The Environmental Protection Agency (EPA) announced February 20 that it would regulate two compounds found in drinking water after growing concerns emerged about the chemicals. The chemicals are part of a class called perfluoroalkyl and polyfluoroalkyl substances, or PFAS. PFOA and PFOS are the two compounds newly under regulation.
The EPA will now begin a two-year review process to determine the maximum contamination levels. The chemicals are non-stick and stain-resistant compounds found in every state except Hawaii. The substances are found in everything from pizza boxes to carpets. PFAS are called “forever chemicals,” because they persist in the environment.
States had started setting their own water quality limits after the EPA only set a non-binding standard of 70 parts per trillion for PFOA and PFOS. Health studies have found people exposed to the compounds experienced liver issues, low birth weights and testicular and kidney cancers.

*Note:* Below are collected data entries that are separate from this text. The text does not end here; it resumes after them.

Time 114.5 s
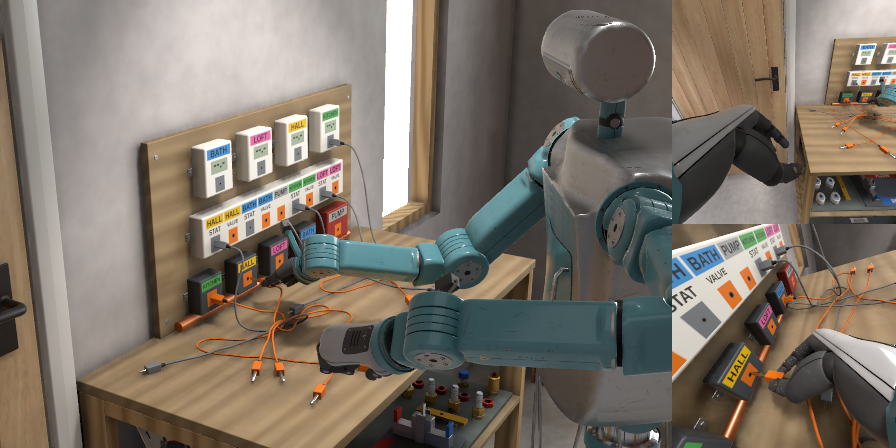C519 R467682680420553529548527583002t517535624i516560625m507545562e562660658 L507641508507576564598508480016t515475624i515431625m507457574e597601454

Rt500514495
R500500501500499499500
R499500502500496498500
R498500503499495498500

Acting EPA Administrator Andrew Wheeler said in a statement, “The U.S. leads the world in providing access to safe drinking water for its citizens, thanks in part to EPA’s implementation of the Safe Drinking Water Act. Under President Trump’s leadership, EPA is following through on its commitment in the Action Plan to evaluate PFOA and PFOS under this Act.”
“It’s decades too late but it’s better late than never. It could still take years — if ever — for EPA to issue a final standard. But it’s a step in the right the direction, and it would not have happened but for a bipartisan sense of outrage,” said Scott Faber, Environmental Working Group’s senior vice president for government affairs, in a statement.